2024 fut ainsi, elle aussi, une année intéressante concernant les publications française de Torikai puisque, peu de temps après avoir proposé les troublants et puissants derniers tomes de Saturn Return, sans doute la série la plus personnelle de l'autrice, Akata lança au mois d'août dernier Enfer et contre toutes, une série achevée en trois volumes, dont le troisième et dernier tome paraîtra justement dans notre langue à la fin de ce mois de février.

De son nom original "Jigoku no Girlfriend" (littéralement "Les Petites Amies de l'Enfer" ), cette oeuvre a connu suffisamment de succès au Japon pour être déclinée en drama, et a été conçue par la mangaka entre 2014 et début 2017 (donc parallèlement à En proie au silence, dessiné entre 2013 et l'automne 2017), pour le compte du très bon magazine Feel Young des éditions Shôdensha, magazine très réputé pour avoir déjà accueilli un grand nombre d'autrices essentielles dans leur mise en avant de personnages féminins adultes et dans leur abord de la condition féminine en société (Tomoko Yamashita, Ebine Yamaji, Moyoco Anno... ne sont que quelques-unes des grands autrices passées par ce magazine).
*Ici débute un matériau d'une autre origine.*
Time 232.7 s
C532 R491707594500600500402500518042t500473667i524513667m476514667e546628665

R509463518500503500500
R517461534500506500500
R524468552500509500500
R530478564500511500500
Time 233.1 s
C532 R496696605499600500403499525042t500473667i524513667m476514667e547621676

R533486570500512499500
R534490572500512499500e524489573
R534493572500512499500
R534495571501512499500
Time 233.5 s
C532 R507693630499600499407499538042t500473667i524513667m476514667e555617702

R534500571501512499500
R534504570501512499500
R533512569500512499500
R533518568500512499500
Par ailleurs, si l'on excepte le recueil d'histoires courtes You've Gotta Love Song, Enfer et contre toutes est en France, à ce jour, l'unique série de Torikai résolument à destination d'un public féminin, puisque ses autres séries phares ont vu le jour dans des magazines généralement estampillés seinen ou alors plutôt hybrides, et nous verrons plus tard que cela a sûrement son importance.

Enfer et contre toutes narre l'histoire commune de trois femmes adultes qui, pourtant, n'ont initialement pas grand chose en commun à première vue.
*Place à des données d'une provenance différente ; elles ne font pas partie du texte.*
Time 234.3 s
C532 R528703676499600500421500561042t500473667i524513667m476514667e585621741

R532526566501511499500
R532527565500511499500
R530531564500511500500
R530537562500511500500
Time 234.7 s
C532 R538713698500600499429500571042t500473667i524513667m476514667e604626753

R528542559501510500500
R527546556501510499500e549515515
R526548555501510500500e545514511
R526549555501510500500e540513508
Mère célibataire et divorcée de 31 ans, Kana Shimada jongle autant qu'elle le peut entre son travaille d'illustratrice depuis son appartement, et l'éducation de son petit garçon Kaede, âgé de 4 ans. Depuis qu'une copine, à l'époque du collège, a accidentellement lancé sur elle une rumeur qui a pris des proportions folles et injustes, elle a appris a se passer d'amies filles, mais n'a pas forcément atteint pour autant l'idéal qu'elle s'imaginait dans sa vie adulte: elle qui pensait que son enfant et son mari combleraient sa solitude, ce dernier a fini par dresser une sorte de mur en la reléguant au rôle de la mère au foyer devant prendre en charge la maison et le fiston pendant que lui ramène l'argent. Alors, Kana a préféré demander le divorce sans contrepartie, élève seule son enfant depuis, et devrait normalement bientôt quitter son logement actuel, mais est désormais confrontée à un nouveau problème: quitter l'immeuble dans lequel elle vit en ce moment, cela l'obligerait à bousculer le quotidien de son enfant en le changeant d'école, et elle veut absolument éviter ça à ce bout de chou qui a déjà du mal, comme elle, à se faire des amis.
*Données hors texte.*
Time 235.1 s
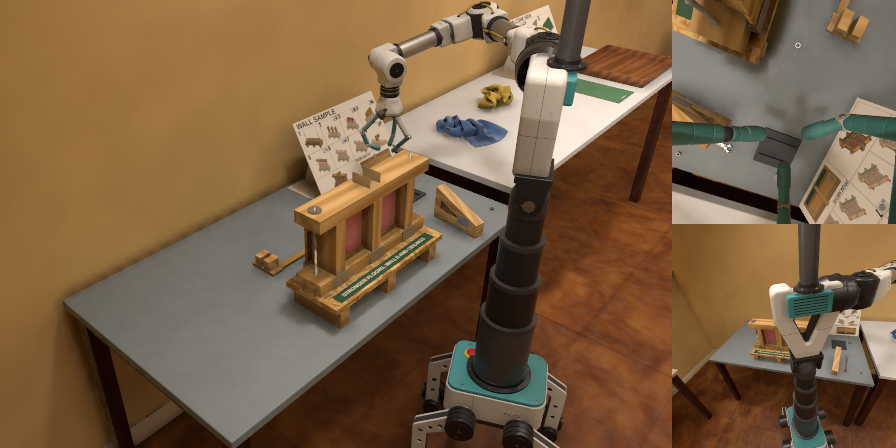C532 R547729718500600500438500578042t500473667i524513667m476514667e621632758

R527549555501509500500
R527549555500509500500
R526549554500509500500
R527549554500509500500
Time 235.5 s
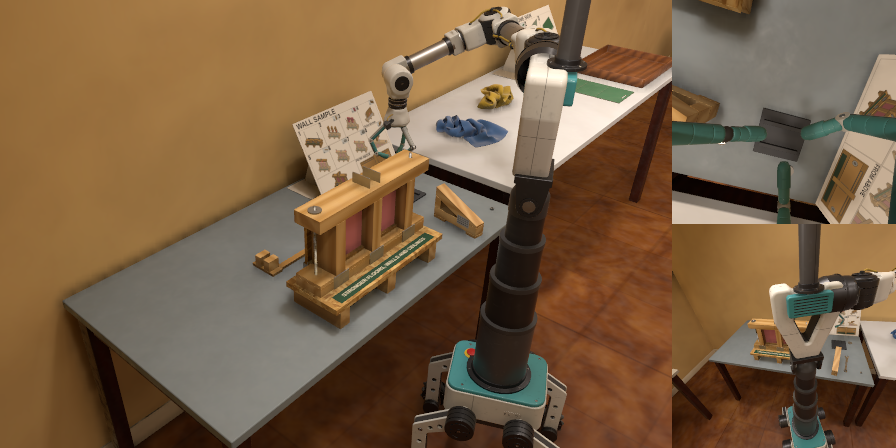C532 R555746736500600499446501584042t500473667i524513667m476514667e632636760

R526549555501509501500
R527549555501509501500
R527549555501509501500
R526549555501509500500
Yûri Sudô, de son côté, est une employée de bureau de 28 ans on ne peut plus appliquée à la tâche. Ayant toujours fui les relations de couples (elle n'a connu qu'un homme dans sa vie, et il s'agissait d'un mec plus vieux qu'elle, déjà marié et qui a soudainement arrêté de la fréquenter un jour), elle ne demande rien de plus que de vivre sa vie sans faire de vague, sans causer de problèmes à quiconque, et sans qu'on vienne lui en causer. Sans en faire grand cas, elle supporte jour après jour ses collègues qui lui passent un peu au-dessus, entre celui qui lui fait remarquer avec "humour" des rides sur son front, celui qui dit l'admirer et la trouver parfaite tout en se montrant aussi mielleux avec d'autres employées, ou ceux qui la poussent à travailler toujours plus sous prétexte qu'elle est seule et donc qu'elle a sûrement plus de temps libre. Mais le petit monde solitaire et sans relations de Yûri est voué à se fissurer le jour où elle est contrainte de déménager car l'immeuble où elle vit va être démoli.

Quant à Nao Deguchi, elle a beau avoir 36 ans, elle a choisi de mener encore et toujours une vie pleine d'insouciance et libre, faite uniquement de tout ce qu'elle préfère: les belles fringues, la bonne bouffe, et les beaux garçons auprès desquels elle se plaît à enchaîner les relations. Pour tout ça, il faut que son travail de styliste l'aide bien, puisqu'elle possède dans ce domaine une solide petite réputation, et qu'elle a alors tout le loisir de passer du bon temps... et d'occulter le désordre total de son appartement, elle qui déteste le ménage et la lessive qui n'entend aucunement le faire. Pourtant, quelque chose a récemment chamboulé quelque peu Nao: alors qu'habituellement c'est elle qui lâchait ses conquêtes, cette fois-ci c'est elle qui a été larguée par son dernier petit ami en date, Taisei, après qu'elle l'a surpris dans les bras d'une autre femme. Seule dans son studio désordonné où elle avait refusé de vivre avec lui à cause de la saleté, prenant conscience qu'elle aimait vraiment Taisei, elle prend alors une résolution: remettre de l'ordre dans sa vie et dans son appartement... mais plutôt que de faire les tâches ménagères elle-même, pourquoi ne pas plutôt essayer de trouver deux nanas qu'elle n'aurait pas besoin de calculer et qui viendraient faire une colocation chez elle, et qui feraient les tâches quotidiennes sans avoir à payer un loyer trop élevé ? C'est sur cette base un peu insolite que Nao affiche une petite annonce de colocation, à laquelle Kana et Yûri vont vite répondre.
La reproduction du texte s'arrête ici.